I take a deep breath and stare into her eyes. She stares back. Her sage-green eyes are open, and she sees me. A lip twitches and I see those lines are still there, still graceful and seductive.
"Sandra? Are you … Are you awake? I'm so glad to see you, love. We miss you so much. I'll wake David."
She shakes her head slightly and beckons me over with a slow movement of her chin. The rest of her doesn't seem able to respond.
I walk quickly over to her, bending down to kiss and hug her. She makes a noise, a kind of groan that becomes a rattling cough, and I look up.
"What is it? What can I do?"
Her lips are moving, but there are no words. I come closer to listen, angling my damaged ear towards her.
It's a jumble of urgent words coated in strange rasping noises, pushed out of her in a final forced desire to make me understand. Nodding helplessly, I want to understand but I'm at a loss. I move back, clutching her hand and peering carefully at her.
Suddenly I can hear what she's saying, or discern the meaning in the dry, scratching sounds she's making.
"Don't let him down, take care of him. I have to go now. I'll see you both again. I love you. Open the window for me. Keep it open."
She closes her eyes then, her body slumped, sinking back into the hard bed. There are no more sounds. My wife's face has become a smooth shell.
I stumble blindly to the window, tears streaming freely as I push it open and rest my forehead on the cool metal of the window sill. It's over and she's gone. What do I do now? What will we do?
There's a sound like tearing tissue paper behind me and I turn around, wiping my eyes with a sleeve.
A plump, healthy arm emerges from Sandra's skin. Then a leg, shapely and toned; followed by another arm. The bed shakes vigorously for a few seconds, and then she's free. What's left of my wife resembles a discarded suit, flaccid and benign. Perched on top of it, naked and shivering, is another Sandra — as she was when we first met.
I fall into the seat next to my son as she climbs over the metal railing of the gurney and steps briskly to the window. A glance is all she gives me as she climbs up and crouches on the ledge. I stare in disbelief, or wild, hopeful delight, as deep grooves are carved either side of her spine. They spread under her shoulder blades, lifting them out and away from her body. Elongating and growing thinner, they no longer resemble flesh and bone and skin. Her wings are membranous and moist, drying swiftly as she flitters them in the warm air.
She stretches them about her and looks over her shoulder at me, saying something I can't quite hear, before lunging forwards and out into the night. And she's gone.
I blink rapidly, forcefully. Each breath is crystal clear, filling my tingling chest. My entire body is tingling and alive. Is this what she feels now? Like new? What just happened?
How can that be real? What's left of the woman I knew is right there on the hospital bed. It is real and I am here. She has moved on.
I grin then and laugh out loud. I cackle in the way I remember Sandra laughing when this began. It feels wonderful. I'm a child again, and the world is full of mystery and promise.
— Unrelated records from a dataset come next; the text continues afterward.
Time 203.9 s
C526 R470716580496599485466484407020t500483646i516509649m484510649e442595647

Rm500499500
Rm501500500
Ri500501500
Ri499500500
Turning to look at our son asleep, I reach out and stroke his hair. The still-whole cicada jacket lies inside the pill container in my pocket. Taking it out, I place it on his now-open palm and sink back into my chair.
Keep it open, she said. That's what it was — keep the window open.
I fall asleep then, tumbling into a deep and restful place where anything can become something more, and what is broken can always be repaired.